Add the components of the two velocities: \(V_{atx} = V_{ax} + V_{px} = 2 - 1 = 1 \mathrm{mi} / \mathrm{hr}\) \(V_{aty} = V_{ay} + V_{py} = 0 + 1 = 1 \mathrm{mi} / \mathrm{hr}\) The ant's velocity relative to the table in component form is \(1 \mathrm{mi} / \mathrm{hr}\) (east) and \(1 \mathrm{mi} / \mathrm{hr}\) (north).

Calculating magnitude and direction

The magnitude of the ant's velocity relative to the table can be found using Pythagorean theorem: \(V_{at} = \sqrt{V_{atx}^2 + V_{aty}^2} = \sqrt{1^2 + 1^2} = \sqrt{2} \mathrm{mi} / \mathrm{hr}\) The direction can be found using the formula: \(\theta = \arctan(\frac{V_{aty}}{V_{atx}}) = \arctan(\frac{1}{1}) = 45^\circ\) Thus, the ant moves at a speed of \(\sqrt{2} \mathrm{mi} / \mathrm{hr}\) at a 45-degree angle (northeast) relative to the table.

Key concepts

Velocity Components

In physics, velocity is a vector quantity, which means it has both a magnitude (speed) and a direction.

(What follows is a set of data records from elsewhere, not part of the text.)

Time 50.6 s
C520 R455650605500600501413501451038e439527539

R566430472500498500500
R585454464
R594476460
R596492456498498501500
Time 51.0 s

To solve complex problems involving motion, it's often useful to break down a velocity vector into its horizontal (x-component) and vertical (y-component) parts. This process is known as finding the velocity components. For example, in our exercise involving an ant on a moving sheet of paper, the ant's velocity eastward (x-direction) is constant at 2 mi/hr, while the paper's southeastward motion has components in both the x and y directions (south and east).

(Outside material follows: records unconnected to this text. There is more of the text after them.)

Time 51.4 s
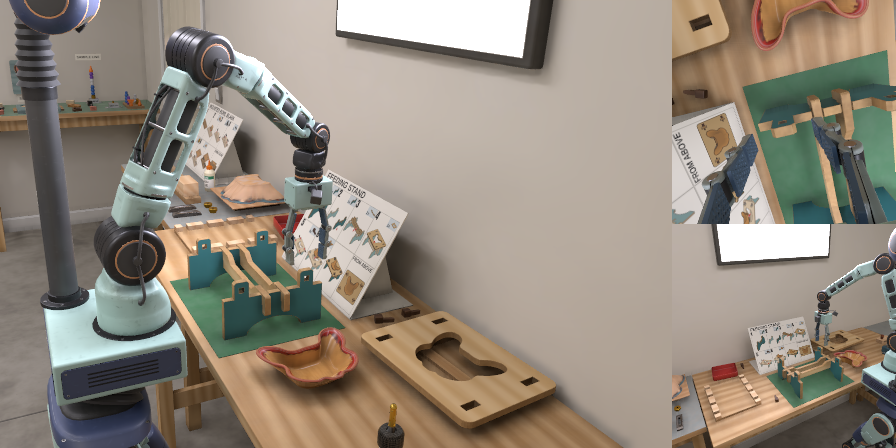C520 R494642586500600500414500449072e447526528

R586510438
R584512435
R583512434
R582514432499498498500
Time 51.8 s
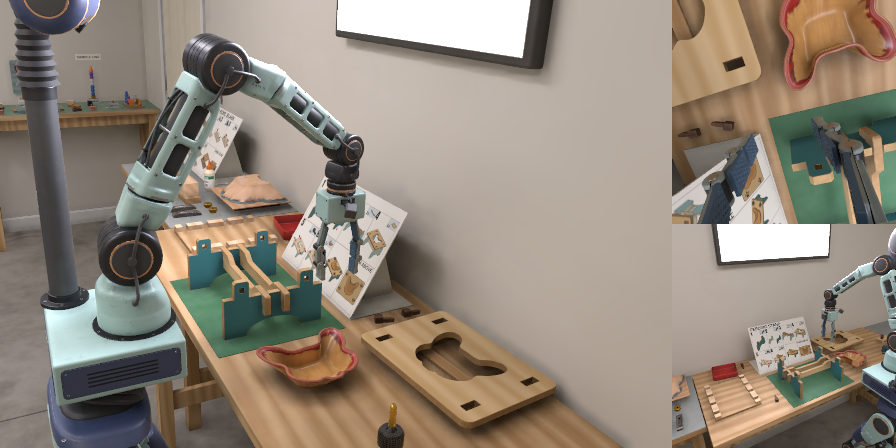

Using trigonometric functions, we find the x and y components by multiplying the velocity by the cosine of the angle for the x-component, and by the sine of the angle for the y-component. By analyzing motion through its components, we can assess situations from a new perspective, simplifying problems that may seem complex at first glance.

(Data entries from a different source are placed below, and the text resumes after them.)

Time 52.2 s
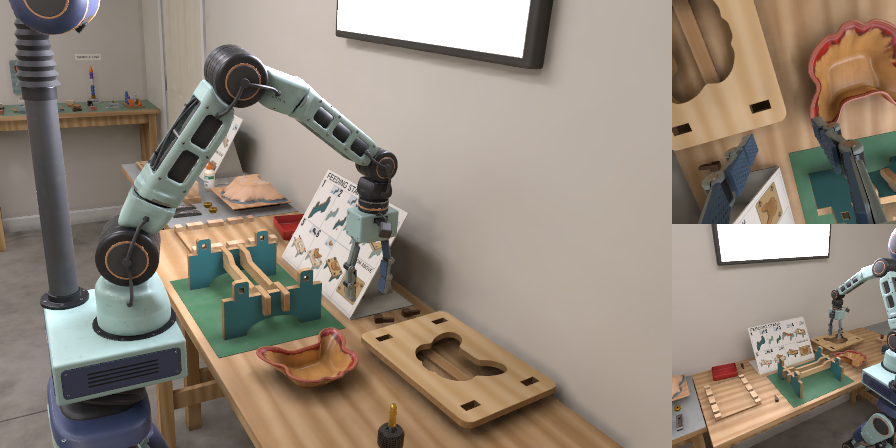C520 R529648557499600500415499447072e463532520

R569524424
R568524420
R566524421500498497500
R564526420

Pythagorean Theorem in Velocity

Once we have the velocity components, we can combine them to find the result of two motions taking place simultaneously. In cases where the directions of movement are perpendicular to each other, the Pythagorean theorem comes in handy. This theorem, which states that the square of the hypotenuse (the side opposite the right angle) is equal to the sum of the squares of the other two sides, applies not only to distances but also to velocity.

In our exercise, after finding the x and y velocity components of the ant relative to the table, we can calculate the ant's total velocity magnitude using the Pythagorean theorem: \( V_{at} = \sqrt{V_{atx}^2 + V_{aty}^2} \). This formula allows us to determine the ant's speed relative to the table in a straightforward manner. It provides a clear and concrete understanding of how separate movements combine to produce a resultant velocity.

Vector Addition of Velocities

Vector addition of velocities is the method of combining multiple velocity vectors to determine the total or resultant velocity. In practice, when an object is in motion and an external velocity is imparted, we add the velocity vectors to analyze the resulting motion relative to a frame of reference. This concept is critical to our exercise, as the ant's motion relative to the paper needs to be combined with the paper's motion relative to the table.

To add the velocities, their x and y components are summed up separately: \(V_{atx} = V_{ax} + V_{px}\) and \(V_{aty} = V_{ay} + V_{py}\). This step gives us the components of the ant's resultant velocity. Through vector addition, we gained a comprehensive picture of the overall motion. Understanding vector addition is essential in many fields, including navigation, where it is used to account for wind speed and direction when steering a course.